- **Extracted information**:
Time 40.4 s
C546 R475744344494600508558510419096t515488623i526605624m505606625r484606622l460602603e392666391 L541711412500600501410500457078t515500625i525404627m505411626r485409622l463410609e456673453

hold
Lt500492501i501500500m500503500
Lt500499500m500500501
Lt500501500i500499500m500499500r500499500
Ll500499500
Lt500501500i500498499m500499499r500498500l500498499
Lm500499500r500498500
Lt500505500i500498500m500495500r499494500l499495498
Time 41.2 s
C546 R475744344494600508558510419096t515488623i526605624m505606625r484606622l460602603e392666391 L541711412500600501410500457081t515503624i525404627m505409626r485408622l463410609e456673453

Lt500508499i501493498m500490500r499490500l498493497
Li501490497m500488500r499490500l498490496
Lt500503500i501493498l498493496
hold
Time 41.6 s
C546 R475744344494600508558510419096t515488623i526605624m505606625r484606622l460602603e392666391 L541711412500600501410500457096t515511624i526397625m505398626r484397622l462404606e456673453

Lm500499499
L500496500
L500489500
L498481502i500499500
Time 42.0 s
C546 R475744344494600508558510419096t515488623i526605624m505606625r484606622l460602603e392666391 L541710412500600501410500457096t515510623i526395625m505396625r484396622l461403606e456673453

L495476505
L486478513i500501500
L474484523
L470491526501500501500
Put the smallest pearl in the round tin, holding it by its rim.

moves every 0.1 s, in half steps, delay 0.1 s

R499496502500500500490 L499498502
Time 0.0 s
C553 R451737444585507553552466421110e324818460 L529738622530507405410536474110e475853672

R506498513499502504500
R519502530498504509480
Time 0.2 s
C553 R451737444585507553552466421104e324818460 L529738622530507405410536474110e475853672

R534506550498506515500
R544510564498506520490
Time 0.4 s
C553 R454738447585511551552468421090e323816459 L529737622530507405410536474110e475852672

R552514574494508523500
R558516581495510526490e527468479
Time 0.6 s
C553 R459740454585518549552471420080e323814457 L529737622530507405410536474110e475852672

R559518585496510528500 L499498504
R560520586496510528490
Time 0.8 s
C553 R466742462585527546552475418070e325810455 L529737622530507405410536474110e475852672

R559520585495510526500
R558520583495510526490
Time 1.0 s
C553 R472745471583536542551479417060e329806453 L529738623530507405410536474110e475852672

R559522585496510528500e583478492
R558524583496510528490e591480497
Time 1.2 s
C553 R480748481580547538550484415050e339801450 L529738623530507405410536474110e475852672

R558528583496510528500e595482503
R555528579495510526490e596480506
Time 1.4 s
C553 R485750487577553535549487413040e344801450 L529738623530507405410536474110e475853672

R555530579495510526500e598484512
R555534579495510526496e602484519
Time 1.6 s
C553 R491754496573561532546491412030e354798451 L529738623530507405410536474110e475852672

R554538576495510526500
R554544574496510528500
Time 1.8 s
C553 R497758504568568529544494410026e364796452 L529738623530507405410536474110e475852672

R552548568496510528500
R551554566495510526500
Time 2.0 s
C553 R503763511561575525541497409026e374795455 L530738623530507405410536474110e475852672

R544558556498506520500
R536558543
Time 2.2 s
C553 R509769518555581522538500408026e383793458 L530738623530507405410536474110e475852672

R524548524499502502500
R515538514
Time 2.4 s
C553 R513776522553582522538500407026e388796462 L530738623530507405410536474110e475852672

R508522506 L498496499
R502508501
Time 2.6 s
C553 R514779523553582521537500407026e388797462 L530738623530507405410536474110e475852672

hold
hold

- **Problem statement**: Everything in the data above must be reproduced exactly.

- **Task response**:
Time 40.4 s
C546 R475744344494600508558510419096t515488623i526605624m505606625r484606622l460602603e392666391 L541711412500600501410500457078t515500625i525404627m505411626r485409622l463410609e456673453

hold
Lt500492501i501500500m500503500
Lt500499500m500500501
Lt500501500i500499500m500499500r500499500
Ll500499500
Lt500501500i500498499m500499499r500498500l500498499
Lm500499500r500498500
Lt500505500i500498500m500495500r499494500l499495498
Time 41.2 s
C546 R475744344494600508558510419096t515488623i526605624m505606625r484606622l460602603e392666391 L541711412500600501410500457081t515503624i525404627m505409626r485408622l463410609e456673453

Lt500508499i501493498m500490500r499490500l498493497
Li501490497m500488500r499490500l498490496
Lt500503500i501493498l498493496
hold
Time 41.6 s
C546 R475744344494600508558510419096t515488623i526605624m505606625r484606622l460602603e392666391 L541711412500600501410500457096t515511624i526397625m505398626r484397622l462404606e456673453

Lm500499499
L500496500
L500489500
L498481502i500499500
Time 42.0 s
C546 R475744344494600508558510419096t515488623i526605624m505606625r484606622l460602603e392666391 L541710412500600501410500457096t515510623i526395625m505396625r484396622l461403606e456673453

L495476505
L486478513i500501500
L474484523
L470491526501500501500
Put the smallest pearl in the round tin, holding it by its rim.

moves every 0.1 s, in half steps, delay 0.1 s

R499496502500500500490 L499498502
Time 0.0 s
C553 R451737444585507553552466421110e324818460 L529738622530507405410536474110e475853672

R506498513499502504500
R519502530498504509480
Time 0.2 s
C553 R451737444585507553552466421104e324818460 L529738622530507405410536474110e475853672

R534506550498506515500
R544510564498506520490
Time 0.4 s
C553 R454738447585511551552468421090e323816459 L529737622530507405410536474110e475852672

R552514574494508523500
R558516581495510526490e527468479
Time 0.6 s
C553 R459740454585518549552471420080e323814457 L529737622530507405410536474110e475852672

R559518585496510528500 L499498504
R560520586496510528490
Time 0.8 s
C553 R466742462585527546552475418070e325810455 L529737622530507405410536474110e475852672

R559520585495510526500
R558520583495510526490
Time 1.0 s
C553 R472745471583536542551479417060e329806453 L529738623530507405410536474110e475852672

R559522585496510528500e583478492
R558524583496510528490e591480497
Time 1.2 s
C553 R480748481580547538550484415050e339801450 L529738623530507405410536474110e475852672

R558528583496510528500e595482503
R555528579495510526490e596480506
Time 1.4 s
C553 R485750487577553535549487413040e344801450 L529738623530507405410536474110e475853672

R555530579495510526500e598484512
R555534579495510526496e602484519
Time 1.6 s
C553 R491754496573561532546491412030e354798451 L529738623530507405410536474110e475852672

R554538576495510526500
R554544574496510528500
Time 1.8 s
C553 R497758504568568529544494410026e364796452 L529738623530507405410536474110e475852672

R552548568496510528500
R551554566495510526500
Time 2.0 s
C553 R503763511561575525541497409026e374795455 L530738623530507405410536474110e475852672

R544558556498506520500
R536558543
Time 2.2 s
C553 R509769518555581522538500408026e383793458 L530738623530507405410536474110e475852672

R524548524499502502500
R515538514
Time 2.4 s
C553 R513776522553582522538500407026e388796462 L530738623530507405410536474110e475852672

R508522506 L498496499
R502508501
Time 2.6 s
C553 R514779523553582521537500407026e388797462 L530738623530507405410536474110e475852672

hold
hold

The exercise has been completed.